Generally, a director can be disqualified for common misconduct in relation with companies or for being unsuitable to act as company director. The maximum period for disqualification extends to 15 years, nevertheless, as seen in a number of cases the courts may exercise their discretion and apply a lesser period of disqualification in acknowledgment of the role and relative duties of a non-executive director.
The behaviours and personal attributes of the effective non-executive director
The Combined Code on Corporate Governance, issued in 2006 and 2008, gives some practical guidance specifically to non-executive directors, stating that:
“As part of their role as members of a unitary board, non-executive directors should constructively challenge and help develop proposals on strategy. Non-executive directors should scrutinise the performance of management in meeting agreed goals and objectives and monitor the reporting of performance. They should satisfy themselves on the integrity of financial information and that financial controls and systems of risk management are robust and defensible. They are responsible for determining appropriate levels of remuneration of executive directors and have a prime role in appointing, and where necessary removing, executive directors, and in succession planning.” [55]
Obstacles faced by the Non-Executive Directors in effectively monitoring the management of the company:
The increased managerial pressure. [56] Rapid changes in executive compensation generally makes corporate managers far more interested in maximizing the firm’s short-term profits- without taking into consideration whether the resulting stock price spike could be sustained for long or not.

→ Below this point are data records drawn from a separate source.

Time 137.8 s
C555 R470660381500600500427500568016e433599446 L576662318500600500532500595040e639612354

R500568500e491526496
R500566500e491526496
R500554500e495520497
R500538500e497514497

Thus incentivized, corporate managers find ways to pressure or seduce their gatekeepers which includes the NEDs into acquiescence in increasingly riskier accounting policies; and
The stock market bubble. [57] During a bubble, investors tend to lose their scepticism, and may come to expect stock prices to soar annually. In this environment of market euphoria, the gatekeepers such as the NEDs become irrelevant- or, even worse, shareholders reinforce the pressure on them for the use of risky and/ or unacceptable accounting policies in order to maintain inflated earnings growth. Caught between the pressure of executives and stockholders for relentlessly increasing profits, NEDs are not left with much option but to tell their audience what they want to hear.
Conclusion:
In the past there was a clear balance of power in favour of the executives, particularly the Chief Executive which gave non-executives the status of mere spectators of the company’s performance. But now there is much evidence to suggest these practices are now changing, and that independent non-executives practice greater influence upon company direction. The move in favour of independent directors, which was initiated as a “good governance” buzz word, has become in some respects a mandatory element of corporate law.

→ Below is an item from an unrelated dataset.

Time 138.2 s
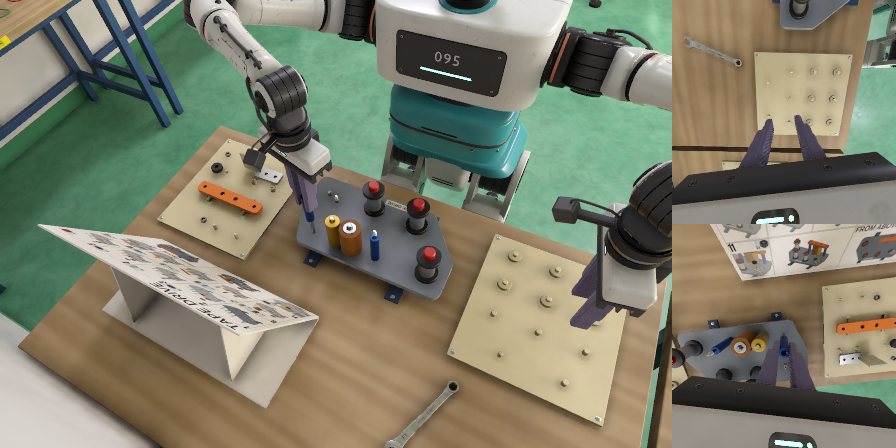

Post-Enron federal laws require public companies to have an audit committee comprised exclusively of independent directors. In law there is no difference between non executive directors and executive directors and the Companies Act merely mentions “directors” who are all equally responsible and to an extent liable, for the company’s actions. In addressing the post Higgs governance guidelines on the majority of directors being non executive / independent it seems that the balance has shifted so far that the executive directors are approaching the era where they’ll end up as a small minority in the larger companies.
In the end, it must be understood that the executive directors are captives of their gatekeepers, the Non Executive Directors. No board of directors – no matter how competent and loyal its members – can surpass its professional advisors. Only if the board’s agents properly monitor, advise and warn it, can the board function effectively.